O__O You can put a whole system underwater for 150-250$, it just won't look fancy but will work the same.....Plus this includes the CPU
No you can't. Not with any reasonably decent level of parts anyway...
A bare minimum for a *decent* water loop is $500. Just a good pump (d5 variant) is $100, a good cpu block is $80-120, a gpu block is $100-150, a res is $50, tubing is $25, fittings are $50ish for compression, rads can vary wildly but two 240 will run you $150 easily. That's $575 right there and doesn't count the incidentals like: fluid, velcro, mounting supplies, tools, cleaning supplies. Oh and that doesn't count fans, if you want Noctua fans like the F-12 plan on $100 for just pull, or $200 for push/pull.
The point is that you can't do a cpu+gpu loop for $150-250, it's not even possible because of the cost of the gpu block for a new card like the 290x. Even if you could you'll get mediocre performance compared to what this post is claiming because I can tell you right now he isn't running a bare bones loop. Not to mention if you cheap out on everything it's a lot more likely to break down and need replacing.
Last but not least, for the extra cost a *decent* water loop costs...you can just buy a second GPU. I'll take two cards overclocked on air over a single gpu under water any day. The only situation I can see wanting to put a 290x under water cooling is if you ALREADY had a loop and just need to expand it (new block, a couple fittings and some extra tubing).
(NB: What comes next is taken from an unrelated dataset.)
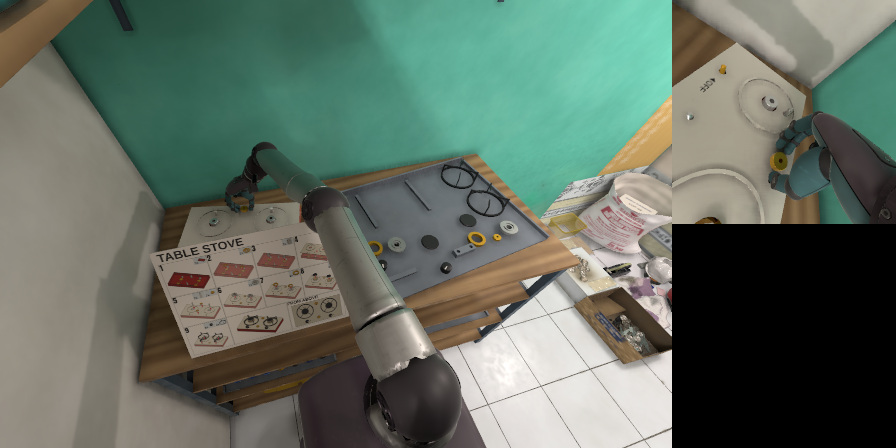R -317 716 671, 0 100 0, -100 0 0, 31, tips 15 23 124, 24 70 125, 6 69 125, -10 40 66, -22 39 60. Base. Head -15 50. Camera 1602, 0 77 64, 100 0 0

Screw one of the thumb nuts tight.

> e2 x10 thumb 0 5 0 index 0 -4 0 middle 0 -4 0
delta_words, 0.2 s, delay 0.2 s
Edit: everyone suggesting an AIO cooler for one of these...just stop. Please. That's ridiculous and wouldn't perform any better than the stock cooler. You need to also cool all the other chips on there to significantly overclock, you can't leave them just exposed without even a sink or you're 100% going to throttle your memory. Putting a GPU under water isn't something you just do for fun, it's something you do if you already have a custom loop and you intend to overclock your entire system. If you are cheap, stick with stock cooling.